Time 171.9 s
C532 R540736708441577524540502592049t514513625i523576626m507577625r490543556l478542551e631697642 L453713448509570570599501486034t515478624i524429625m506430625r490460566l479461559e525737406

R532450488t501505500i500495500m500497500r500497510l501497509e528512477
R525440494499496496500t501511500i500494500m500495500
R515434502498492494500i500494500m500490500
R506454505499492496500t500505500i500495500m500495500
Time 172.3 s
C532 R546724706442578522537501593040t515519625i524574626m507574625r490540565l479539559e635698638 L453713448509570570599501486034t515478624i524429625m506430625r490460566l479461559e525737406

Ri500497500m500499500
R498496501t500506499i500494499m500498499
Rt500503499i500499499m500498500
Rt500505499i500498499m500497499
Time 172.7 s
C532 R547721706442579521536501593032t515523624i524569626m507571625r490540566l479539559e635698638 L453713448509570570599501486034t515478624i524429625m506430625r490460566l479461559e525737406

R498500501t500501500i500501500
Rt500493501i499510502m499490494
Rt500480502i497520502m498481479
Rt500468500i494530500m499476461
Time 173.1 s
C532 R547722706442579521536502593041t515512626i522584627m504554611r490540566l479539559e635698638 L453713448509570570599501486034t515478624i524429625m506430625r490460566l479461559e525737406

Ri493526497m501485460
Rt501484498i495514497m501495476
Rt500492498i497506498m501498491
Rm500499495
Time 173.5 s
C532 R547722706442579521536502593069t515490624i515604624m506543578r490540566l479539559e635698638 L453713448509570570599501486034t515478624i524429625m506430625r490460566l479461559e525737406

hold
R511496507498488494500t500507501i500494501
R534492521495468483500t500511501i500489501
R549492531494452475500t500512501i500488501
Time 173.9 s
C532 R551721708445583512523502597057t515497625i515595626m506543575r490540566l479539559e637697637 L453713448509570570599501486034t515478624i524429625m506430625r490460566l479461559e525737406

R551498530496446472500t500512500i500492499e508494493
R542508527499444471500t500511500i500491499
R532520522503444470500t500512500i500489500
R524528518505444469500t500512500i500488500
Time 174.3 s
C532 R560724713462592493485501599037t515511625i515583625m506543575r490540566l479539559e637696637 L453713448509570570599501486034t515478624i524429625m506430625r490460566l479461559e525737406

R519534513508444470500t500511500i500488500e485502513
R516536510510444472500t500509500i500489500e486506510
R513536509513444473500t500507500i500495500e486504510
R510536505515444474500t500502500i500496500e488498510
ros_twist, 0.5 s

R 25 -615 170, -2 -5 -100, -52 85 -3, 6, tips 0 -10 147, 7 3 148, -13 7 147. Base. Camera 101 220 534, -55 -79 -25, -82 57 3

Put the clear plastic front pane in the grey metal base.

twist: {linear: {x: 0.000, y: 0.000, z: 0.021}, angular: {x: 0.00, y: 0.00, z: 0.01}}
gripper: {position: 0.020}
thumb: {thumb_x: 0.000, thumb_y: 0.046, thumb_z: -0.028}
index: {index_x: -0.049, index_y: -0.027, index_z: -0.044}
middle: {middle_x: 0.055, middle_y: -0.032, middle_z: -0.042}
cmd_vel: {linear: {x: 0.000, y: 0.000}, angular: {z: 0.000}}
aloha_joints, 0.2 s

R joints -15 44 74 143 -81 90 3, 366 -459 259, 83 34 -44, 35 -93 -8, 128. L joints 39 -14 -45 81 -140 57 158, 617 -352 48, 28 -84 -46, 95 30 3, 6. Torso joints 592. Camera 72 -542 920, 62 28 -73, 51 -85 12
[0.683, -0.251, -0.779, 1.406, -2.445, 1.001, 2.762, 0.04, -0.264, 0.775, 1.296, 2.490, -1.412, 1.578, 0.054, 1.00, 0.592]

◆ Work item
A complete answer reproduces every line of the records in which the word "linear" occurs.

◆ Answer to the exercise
twist: {linear: {x: 0.000, y: 0.000, z: 0.021}, angular: {x: 0.00, y: 0.00, z: 0.01}}
cmd_vel: {linear: {x: 0.000, y: 0.000}, angular: {z: 0.000}}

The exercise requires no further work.